For this post, I am going to talk about one of our readings for this week.
In a long-winded essay, Hurlbert and Lombardi (2009) assert their opinions on the role of P-values in null hypothesis significance testing (NHST). They rally for the movement away from traditional interpretations of P using Fisher (named “paleoFisherian” by the authors) and Neyman-Pearson (a.k.a. Neyman-Pearsonian) decision frameworks. Such frameworks set critical values and use the terms “significant” and “non-significant.” There is also much debate about whether a null hypothesis can ever be accepted based solely on P-values.

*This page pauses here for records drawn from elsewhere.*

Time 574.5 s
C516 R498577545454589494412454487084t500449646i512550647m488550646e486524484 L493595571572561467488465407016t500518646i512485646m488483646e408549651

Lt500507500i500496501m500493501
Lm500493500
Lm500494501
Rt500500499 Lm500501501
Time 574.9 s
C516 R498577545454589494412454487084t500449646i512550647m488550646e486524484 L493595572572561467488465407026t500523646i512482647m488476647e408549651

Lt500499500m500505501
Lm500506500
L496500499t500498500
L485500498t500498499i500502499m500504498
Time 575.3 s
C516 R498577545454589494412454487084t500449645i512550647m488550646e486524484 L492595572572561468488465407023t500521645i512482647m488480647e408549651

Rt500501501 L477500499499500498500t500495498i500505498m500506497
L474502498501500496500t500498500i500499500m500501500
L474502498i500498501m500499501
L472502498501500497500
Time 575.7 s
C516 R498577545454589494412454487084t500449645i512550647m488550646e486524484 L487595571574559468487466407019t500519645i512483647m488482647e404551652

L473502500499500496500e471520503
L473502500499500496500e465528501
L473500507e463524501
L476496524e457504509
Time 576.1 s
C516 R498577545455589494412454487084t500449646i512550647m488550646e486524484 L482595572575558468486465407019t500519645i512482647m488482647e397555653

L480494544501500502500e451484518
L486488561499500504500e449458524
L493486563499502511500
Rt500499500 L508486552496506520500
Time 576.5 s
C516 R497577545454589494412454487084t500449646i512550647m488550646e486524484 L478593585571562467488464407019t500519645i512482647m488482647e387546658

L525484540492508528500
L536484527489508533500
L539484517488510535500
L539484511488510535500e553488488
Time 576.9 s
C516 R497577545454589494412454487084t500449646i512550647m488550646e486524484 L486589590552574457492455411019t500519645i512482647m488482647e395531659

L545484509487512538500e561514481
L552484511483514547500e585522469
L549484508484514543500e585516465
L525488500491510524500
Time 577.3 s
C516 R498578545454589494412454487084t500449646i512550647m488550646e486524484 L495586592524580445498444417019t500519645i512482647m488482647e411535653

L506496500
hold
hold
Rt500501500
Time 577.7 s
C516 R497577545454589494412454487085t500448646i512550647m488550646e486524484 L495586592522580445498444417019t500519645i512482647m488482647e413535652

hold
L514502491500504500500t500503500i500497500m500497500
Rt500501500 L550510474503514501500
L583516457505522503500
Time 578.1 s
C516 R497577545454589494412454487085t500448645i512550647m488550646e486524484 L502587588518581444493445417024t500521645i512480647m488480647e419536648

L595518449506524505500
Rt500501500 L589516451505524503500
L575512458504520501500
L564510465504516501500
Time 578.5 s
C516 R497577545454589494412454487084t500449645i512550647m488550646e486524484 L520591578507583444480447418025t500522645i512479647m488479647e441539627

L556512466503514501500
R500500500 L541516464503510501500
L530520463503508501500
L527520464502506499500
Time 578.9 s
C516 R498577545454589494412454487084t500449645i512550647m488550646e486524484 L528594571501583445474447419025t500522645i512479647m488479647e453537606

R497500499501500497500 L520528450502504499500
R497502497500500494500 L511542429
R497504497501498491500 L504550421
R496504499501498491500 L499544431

Hurlbert and Lombardi’s so-called neoFisherian significance assessments (NFSA) call for some changes in statistical interpretation. Here, I state each component of their NFSA and then include my own two cents.
- Do not set a standard α
- Using a critical value such as α=0.05 may cause issues in interpretation, especially when P-values are close to the critical value
- P-values of 0.045 and 0.055 should be interpreted similarly, however, with α=0.05, these values are interpreted dramatically different (one rejects the null and one does not)
- To standardize or not to standardize? Some argue in favor of critical values to standardize research and make it easier for journals to choose which articles to accept
- Without a critical value, why use a P value at all?
- If the interpretation of P-values becomes subjective, hypothesis testing may succumb to the biases of scientists towards their own research. Interpreting P-values becomes a grey area as P approaches the critical value. Unfortunately, the world does not work in such a black and white manner and we shouldn’t either.
- Without a critical value, how do you test the null hypothesis?
- Do away with the terms “significant” and “not-significant”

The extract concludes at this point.